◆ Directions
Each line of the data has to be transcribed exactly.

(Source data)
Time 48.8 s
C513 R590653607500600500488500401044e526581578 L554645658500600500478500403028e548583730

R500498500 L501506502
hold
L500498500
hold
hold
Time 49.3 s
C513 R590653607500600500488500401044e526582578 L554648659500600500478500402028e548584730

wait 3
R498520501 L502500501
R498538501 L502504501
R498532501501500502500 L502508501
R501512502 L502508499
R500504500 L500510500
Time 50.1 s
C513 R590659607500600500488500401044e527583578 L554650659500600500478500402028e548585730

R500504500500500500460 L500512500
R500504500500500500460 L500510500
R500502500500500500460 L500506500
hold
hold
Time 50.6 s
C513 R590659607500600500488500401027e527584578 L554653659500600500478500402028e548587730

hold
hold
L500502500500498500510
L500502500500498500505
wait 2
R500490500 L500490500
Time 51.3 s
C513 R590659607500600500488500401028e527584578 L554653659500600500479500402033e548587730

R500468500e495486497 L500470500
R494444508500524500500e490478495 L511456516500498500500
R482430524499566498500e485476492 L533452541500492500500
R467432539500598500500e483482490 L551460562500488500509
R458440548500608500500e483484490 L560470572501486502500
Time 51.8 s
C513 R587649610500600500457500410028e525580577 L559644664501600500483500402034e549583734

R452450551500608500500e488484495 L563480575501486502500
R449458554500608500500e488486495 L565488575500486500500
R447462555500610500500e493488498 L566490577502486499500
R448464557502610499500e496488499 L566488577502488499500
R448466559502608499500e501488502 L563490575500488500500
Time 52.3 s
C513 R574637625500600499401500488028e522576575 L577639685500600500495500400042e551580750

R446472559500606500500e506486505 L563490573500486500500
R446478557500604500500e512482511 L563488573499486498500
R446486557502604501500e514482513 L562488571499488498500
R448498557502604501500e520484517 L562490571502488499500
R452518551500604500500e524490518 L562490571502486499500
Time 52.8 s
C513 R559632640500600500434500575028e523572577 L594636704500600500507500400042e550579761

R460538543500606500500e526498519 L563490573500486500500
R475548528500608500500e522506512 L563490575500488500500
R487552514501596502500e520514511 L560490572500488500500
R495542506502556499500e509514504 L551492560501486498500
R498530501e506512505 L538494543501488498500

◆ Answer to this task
Time 48.8 s
C513 R590653607500600500488500401044e526581578 L554645658500600500478500403028e548583730

R500498500 L501506502
hold
L500498500
hold
hold
Time 49.3 s
C513 R590653607500600500488500401044e526582578 L554648659500600500478500402028e548584730

wait 3
R498520501 L502500501
R498538501 L502504501
R498532501501500502500 L502508501
R501512502 L502508499
R500504500 L500510500
Time 50.1 s
C513 R590659607500600500488500401044e527583578 L554650659500600500478500402028e548585730

R500504500500500500460 L500512500
R500504500500500500460 L500510500
R500502500500500500460 L500506500
hold
hold
Time 50.6 s
C513 R590659607500600500488500401027e527584578 L554653659500600500478500402028e548587730

hold
hold
L500502500500498500510
L500502500500498500505
wait 2
R500490500 L500490500
Time 51.3 s
C513 R590659607500600500488500401028e527584578 L554653659500600500479500402033e548587730

R500468500e495486497 L500470500
R494444508500524500500e490478495 L511456516500498500500
R482430524499566498500e485476492 L533452541500492500500
R467432539500598500500e483482490 L551460562500488500509
R458440548500608500500e483484490 L560470572501486502500
Time 51.8 s
C513 R587649610500600500457500410028e525580577 L559644664501600500483500402034e549583734

R452450551500608500500e488484495 L563480575501486502500
R449458554500608500500e488486495 L565488575500486500500
R447462555500610500500e493488498 L566490577502486499500
R448464557502610499500e496488499 L566488577502488499500
R448466559502608499500e501488502 L563490575500488500500
Time 52.3 s
C513 R574637625500600499401500488028e522576575 L577639685500600500495500400042e551580750

R446472559500606500500e506486505 L563490573500486500500
R446478557500604500500e512482511 L563488573499486498500
R446486557502604501500e514482513 L562488571499488498500
R448498557502604501500e520484517 L562490571502488499500
R452518551500604500500e524490518 L562490571502486499500
Time 52.8 s
C513 R559632640500600500434500575028e523572577 L594636704500600500507500400042e550579761

R460538543500606500500e526498519 L563490573500486500500
R475548528500608500500e522506512 L563490575500488500500
R487552514501596502500e520514511 L560490572500488500500
R495542506502556499500e509514504 L551492560501486498500
R498530501e506512505 L538494543501488498500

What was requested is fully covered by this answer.